An article released by the Wall Street Journal on September 1, 2019, discusses the impact that the 2018 boom in Classes 5-8 truck manufacturing had on freight in 2019.
Falling freight rates (as much as 20%) have been attributed to "more trucks than there are loads" for truckers and shippers.
Since this article was resealed in 2019, the pendulum has swung in the opposite direction...in a major way. North American truck manufacturers saw a decrease in demand in late 2019, and ACT Research projected a further decrease in 2020. Then, the pandemic hit, and everything just stopped.
In the wake of the global shutdowns, we have all witnessed the waterfall of supply chain issues impacting every industry, including commercial vehicle manufacturing. From chips to chassis, the ripple effect of the March 2020 shutdowns is still being felt in late-2021.
Freight rates and volumes are directly impacted by supply and demand.
How much freight needs to be shipped vs. how many trucks are available to haul the freight?
The influx of 2018 trucks ordered and built had created a large shipping surplus. With more trucks than freight available, the impact was lower freight rates, a market that favors shippers over carriers.

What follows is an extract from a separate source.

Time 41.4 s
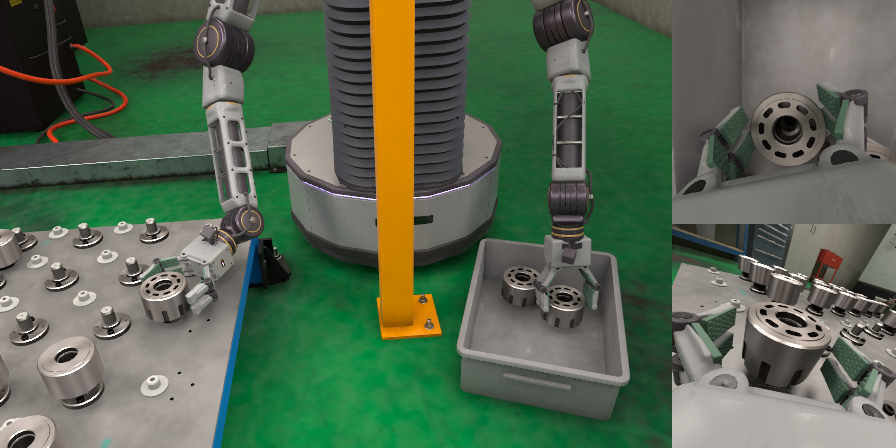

Today, we're still seeing signs of "stronger for longer" rates that favor carriers, all because the supply chain issues are impacting the production of new Class 8 tractors. The demand is there; it's palpable! Every major market indicator shows the market is ripe for new vehicle production. The parts just aren't there!
Instead, OEMs are lining their parking lots with red-tagged (partially completed) vehicles, awaiting parts to wrap these orders and deliver to customers.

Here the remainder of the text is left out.